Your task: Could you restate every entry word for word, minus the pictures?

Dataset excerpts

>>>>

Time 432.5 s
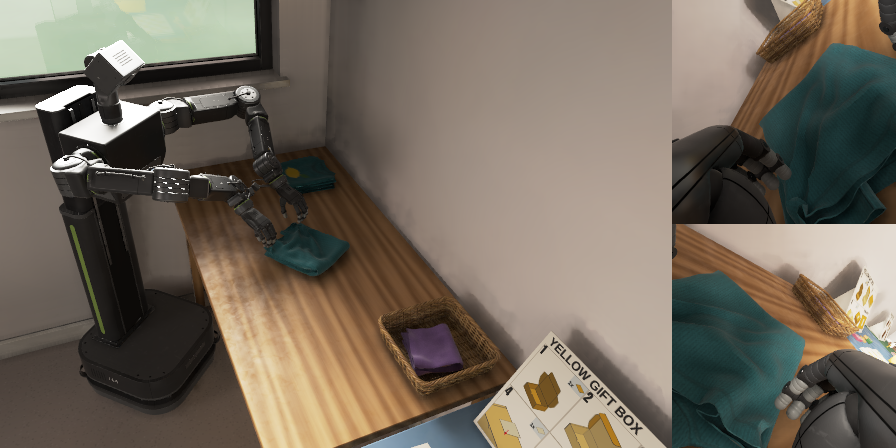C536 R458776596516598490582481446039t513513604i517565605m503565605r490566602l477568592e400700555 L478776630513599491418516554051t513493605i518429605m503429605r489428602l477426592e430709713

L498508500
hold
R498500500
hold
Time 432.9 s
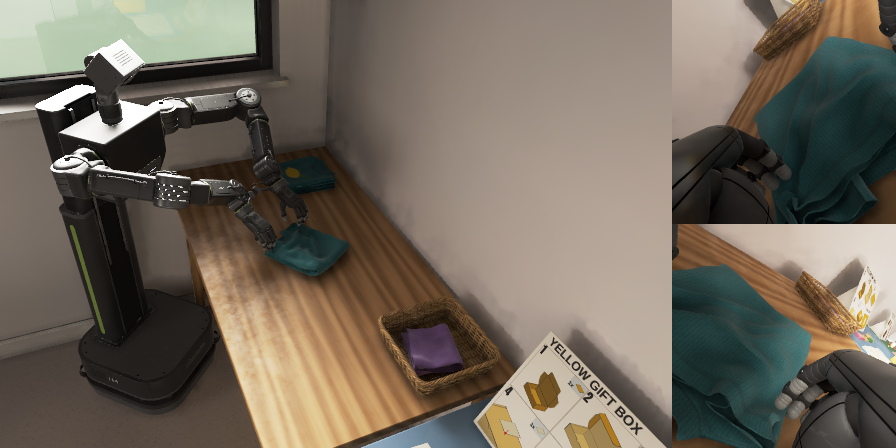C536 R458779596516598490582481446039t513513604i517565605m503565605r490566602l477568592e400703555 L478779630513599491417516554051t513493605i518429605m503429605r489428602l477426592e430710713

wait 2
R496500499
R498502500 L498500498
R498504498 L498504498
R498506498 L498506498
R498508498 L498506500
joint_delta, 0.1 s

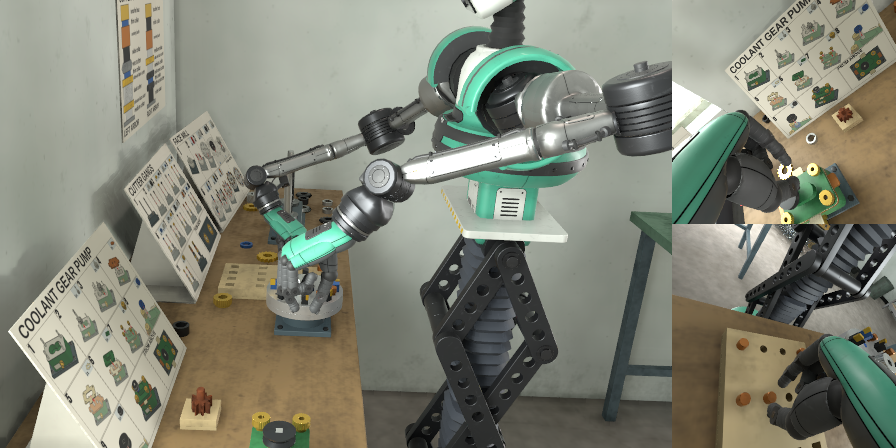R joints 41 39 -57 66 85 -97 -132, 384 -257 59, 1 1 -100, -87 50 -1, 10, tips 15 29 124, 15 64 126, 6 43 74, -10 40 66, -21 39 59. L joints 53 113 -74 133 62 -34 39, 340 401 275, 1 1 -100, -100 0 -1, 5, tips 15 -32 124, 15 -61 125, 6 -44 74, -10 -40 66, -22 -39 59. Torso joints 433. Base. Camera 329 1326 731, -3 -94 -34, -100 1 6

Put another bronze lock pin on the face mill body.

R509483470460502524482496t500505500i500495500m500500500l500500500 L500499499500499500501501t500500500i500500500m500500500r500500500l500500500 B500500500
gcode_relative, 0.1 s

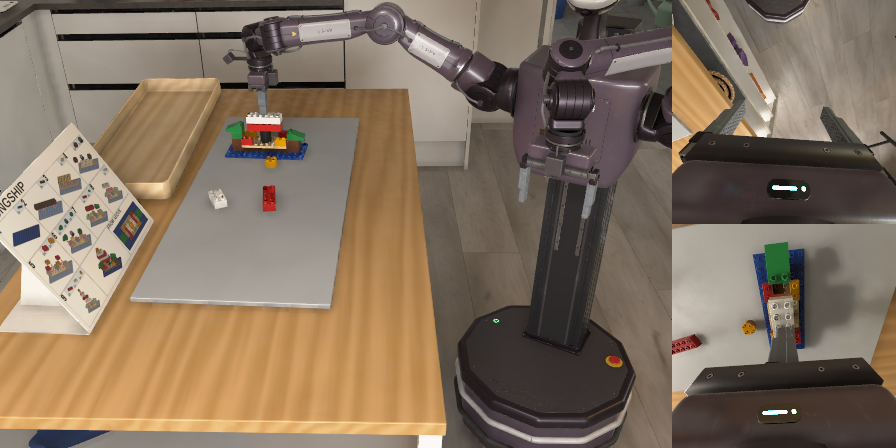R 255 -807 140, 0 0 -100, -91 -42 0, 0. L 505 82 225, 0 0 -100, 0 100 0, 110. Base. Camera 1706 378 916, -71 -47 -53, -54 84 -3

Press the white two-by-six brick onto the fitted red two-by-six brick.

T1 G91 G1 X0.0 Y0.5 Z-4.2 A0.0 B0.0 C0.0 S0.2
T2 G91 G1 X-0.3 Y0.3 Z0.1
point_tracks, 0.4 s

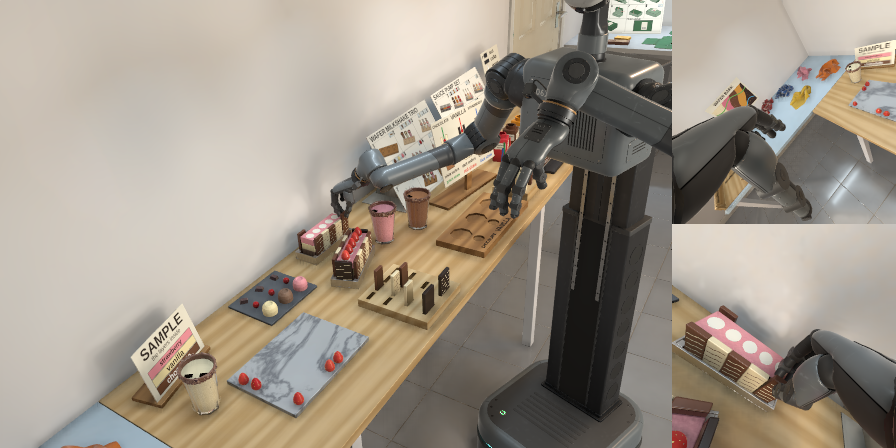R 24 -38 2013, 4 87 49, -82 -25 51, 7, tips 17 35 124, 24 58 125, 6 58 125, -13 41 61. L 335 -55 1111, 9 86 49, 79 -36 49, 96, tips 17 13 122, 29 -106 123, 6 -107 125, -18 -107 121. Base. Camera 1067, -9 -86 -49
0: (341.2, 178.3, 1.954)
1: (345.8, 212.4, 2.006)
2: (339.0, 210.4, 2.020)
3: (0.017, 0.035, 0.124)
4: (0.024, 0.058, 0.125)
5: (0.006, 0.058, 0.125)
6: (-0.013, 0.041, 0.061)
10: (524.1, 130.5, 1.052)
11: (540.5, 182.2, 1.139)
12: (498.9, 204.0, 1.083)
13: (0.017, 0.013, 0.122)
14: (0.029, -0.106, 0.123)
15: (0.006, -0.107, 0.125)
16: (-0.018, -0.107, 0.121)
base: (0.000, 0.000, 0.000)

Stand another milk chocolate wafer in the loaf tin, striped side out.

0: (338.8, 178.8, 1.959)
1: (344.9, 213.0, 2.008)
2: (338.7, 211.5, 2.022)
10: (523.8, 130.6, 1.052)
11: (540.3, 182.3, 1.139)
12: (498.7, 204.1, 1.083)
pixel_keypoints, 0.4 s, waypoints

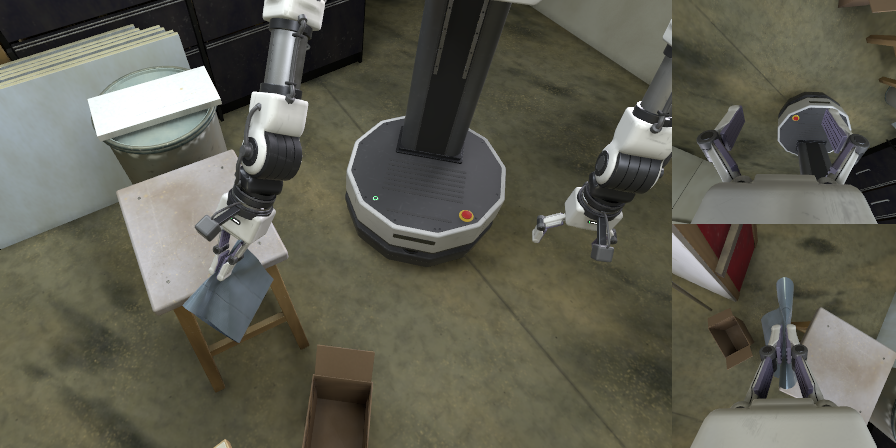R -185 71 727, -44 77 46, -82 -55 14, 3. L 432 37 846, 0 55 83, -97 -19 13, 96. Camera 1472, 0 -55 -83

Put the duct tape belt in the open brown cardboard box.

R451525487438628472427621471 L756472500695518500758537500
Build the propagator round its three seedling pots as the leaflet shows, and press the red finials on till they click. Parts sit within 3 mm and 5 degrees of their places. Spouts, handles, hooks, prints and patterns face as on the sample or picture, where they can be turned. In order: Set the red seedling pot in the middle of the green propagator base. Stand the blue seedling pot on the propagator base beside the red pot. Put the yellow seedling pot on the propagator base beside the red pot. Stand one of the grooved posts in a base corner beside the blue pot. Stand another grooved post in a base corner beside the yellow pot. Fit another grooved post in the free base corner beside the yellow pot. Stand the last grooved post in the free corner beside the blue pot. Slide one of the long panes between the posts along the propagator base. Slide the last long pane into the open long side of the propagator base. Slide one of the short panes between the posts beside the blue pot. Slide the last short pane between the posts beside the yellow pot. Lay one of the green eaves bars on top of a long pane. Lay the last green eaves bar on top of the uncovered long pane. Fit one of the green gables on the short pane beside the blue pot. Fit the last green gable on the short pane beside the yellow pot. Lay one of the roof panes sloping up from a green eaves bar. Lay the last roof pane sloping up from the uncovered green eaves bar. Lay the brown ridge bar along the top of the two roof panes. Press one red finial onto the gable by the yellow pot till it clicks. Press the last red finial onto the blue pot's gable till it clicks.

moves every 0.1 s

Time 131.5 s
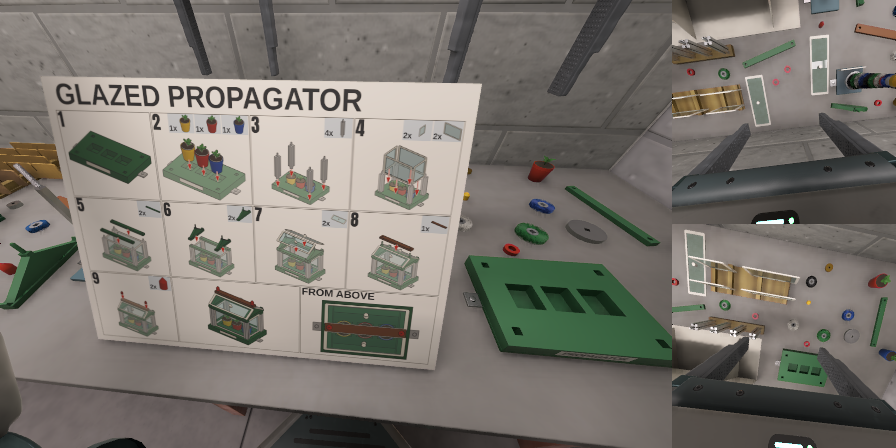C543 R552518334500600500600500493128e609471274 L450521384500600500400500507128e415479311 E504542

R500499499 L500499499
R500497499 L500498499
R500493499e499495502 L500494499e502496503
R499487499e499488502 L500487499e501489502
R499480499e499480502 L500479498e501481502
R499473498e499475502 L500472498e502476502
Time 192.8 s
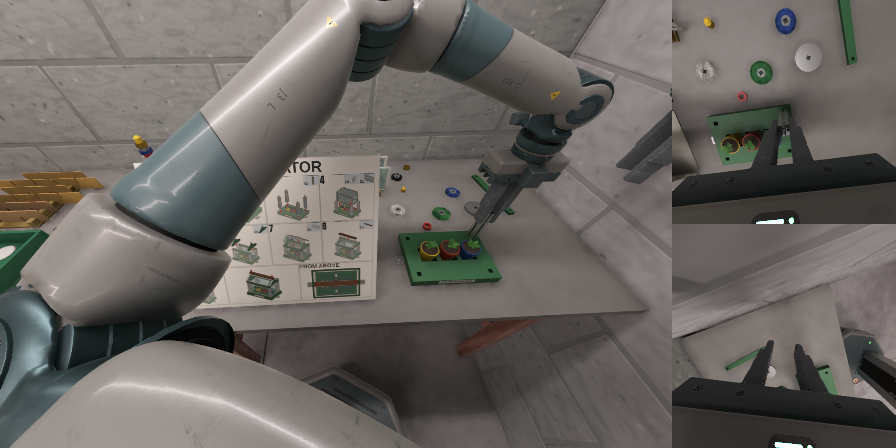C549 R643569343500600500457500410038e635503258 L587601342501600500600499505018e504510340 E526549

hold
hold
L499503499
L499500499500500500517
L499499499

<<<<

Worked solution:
Time 432.5 s
C536 R458776596516598490582481446039t513513604i517565605m503565605r490566602l477568592e400700555 L478776630513599491418516554051t513493605i518429605m503429605r489428602l477426592e430709713

L498508500
hold
R498500500
hold
Time 432.9 s
C536 R458779596516598490582481446039t513513604i517565605m503565605r490566602l477568592e400703555 L478779630513599491417516554051t513493605i518429605m503429605r489428602l477426592e430710713

wait 2
R496500499
R498502500 L498500498
R498504498 L498504498
R498506498 L498506498
R498508498 L498506500
joint_delta, 0.1 s

R joints 41 39 -57 66 85 -97 -132, 384 -257 59, 1 1 -100, -87 50 -1, 10, tips 15 29 124, 15 64 126, 6 43 74, -10 40 66, -21 39 59. L joints 53 113 -74 133 62 -34 39, 340 401 275, 1 1 -100, -100 0 -1, 5, tips 15 -32 124, 15 -61 125, 6 -44 74, -10 -40 66, -22 -39 59. Torso joints 433. Base. Camera 329 1326 731, -3 -94 -34, -100 1 6

Put another bronze lock pin on the face mill body.

R509483470460502524482496t500505500i500495500m500500500l500500500 L500499499500499500501501t500500500i500500500m500500500r500500500l500500500 B500500500
gcode_relative, 0.1 s

R 255 -807 140, 0 0 -100, -91 -42 0, 0. L 505 82 225, 0 0 -100, 0 100 0, 110. Base. Camera 1706 378 916, -71 -47 -53, -54 84 -3

Press the white two-by-six brick onto the fitted red two-by-six brick.

T1 G91 G1 X0.0 Y0.5 Z-4.2 A0.0 B0.0 C0.0 S0.2
T2 G91 G1 X-0.3 Y0.3 Z0.1
point_tracks, 0.4 s

R 24 -38 2013, 4 87 49, -82 -25 51, 7, tips 17 35 124, 24 58 125, 6 58 125, -13 41 61. L 335 -55 1111, 9 86 49, 79 -36 49, 96, tips 17 13 122, 29 -106 123, 6 -107 125, -18 -107 121. Base. Camera 1067, -9 -86 -49
0: (341.2, 178.3, 1.954)
1: (345.8, 212.4, 2.006)
2: (339.0, 210.4, 2.020)
3: (0.017, 0.035, 0.124)
4: (0.024, 0.058, 0.125)
5: (0.006, 0.058, 0.125)
6: (-0.013, 0.041, 0.061)
10: (524.1, 130.5, 1.052)
11: (540.5, 182.2, 1.139)
12: (498.9, 204.0, 1.083)
13: (0.017, 0.013, 0.122)
14: (0.029, -0.106, 0.123)
15: (0.006, -0.107, 0.125)
16: (-0.018, -0.107, 0.121)
base: (0.000, 0.000, 0.000)

Stand another milk chocolate wafer in the loaf tin, striped side out.

0: (338.8, 178.8, 1.959)
1: (344.9, 213.0, 2.008)
2: (338.7, 211.5, 2.022)
10: (523.8, 130.6, 1.052)
11: (540.3, 182.3, 1.139)
12: (498.7, 204.1, 1.083)
pixel_keypoints, 0.4 s, waypoints

R -185 71 727, -44 77 46, -82 -55 14, 3. L 432 37 846, 0 55 83, -97 -19 13, 96. Camera 1472, 0 -55 -83

Put the duct tape belt in the open brown cardboard box.

R451525487438628472427621471 L756472500695518500758537500
Build the propagator round its three seedling pots as the leaflet shows, and press the red finials on till they click. Parts sit within 3 mm and 5 degrees of their places. Spouts, handles, hooks, prints and patterns face as on the sample or picture, where they can be turned. In order: Set the red seedling pot in the middle of the green propagator base. Stand the blue seedling pot on the propagator base beside the red pot. Put the yellow seedling pot on the propagator base beside the red pot. Stand one of the grooved posts in a base corner beside the blue pot. Stand another grooved post in a base corner beside the yellow pot. Fit another grooved post in the free base corner beside the yellow pot. Stand the last grooved post in the free corner beside the blue pot. Slide one of the long panes between the posts along the propagator base. Slide the last long pane into the open long side of the propagator base. Slide one of the short panes between the posts beside the blue pot. Slide the last short pane between the posts beside the yellow pot. Lay one of the green eaves bars on top of a long pane. Lay the last green eaves bar on top of the uncovered long pane. Fit one of the green gables on the short pane beside the blue pot. Fit the last green gable on the short pane beside the yellow pot. Lay one of the roof panes sloping up from a green eaves bar. Lay the last roof pane sloping up from the uncovered green eaves bar. Lay the brown ridge bar along the top of the two roof panes. Press one red finial onto the gable by the yellow pot till it clicks. Press the last red finial onto the blue pot's gable till it clicks.

moves every 0.1 s

Time 131.5 s
C543 R552518334500600500600500493128e609471274 L450521384500600500400500507128e415479311 E504542

R500499499 L500499499
R500497499 L500498499
R500493499e499495502 L500494499e502496503
R499487499e499488502 L500487499e501489502
R499480499e499480502 L500479498e501481502
R499473498e499475502 L500472498e502476502
Time 192.8 s
C549 R643569343500600500457500410038e635503258 L587601342501600500600499505018e504510340 E526549

hold
hold
L499503499
L499500499500500500517
L499499499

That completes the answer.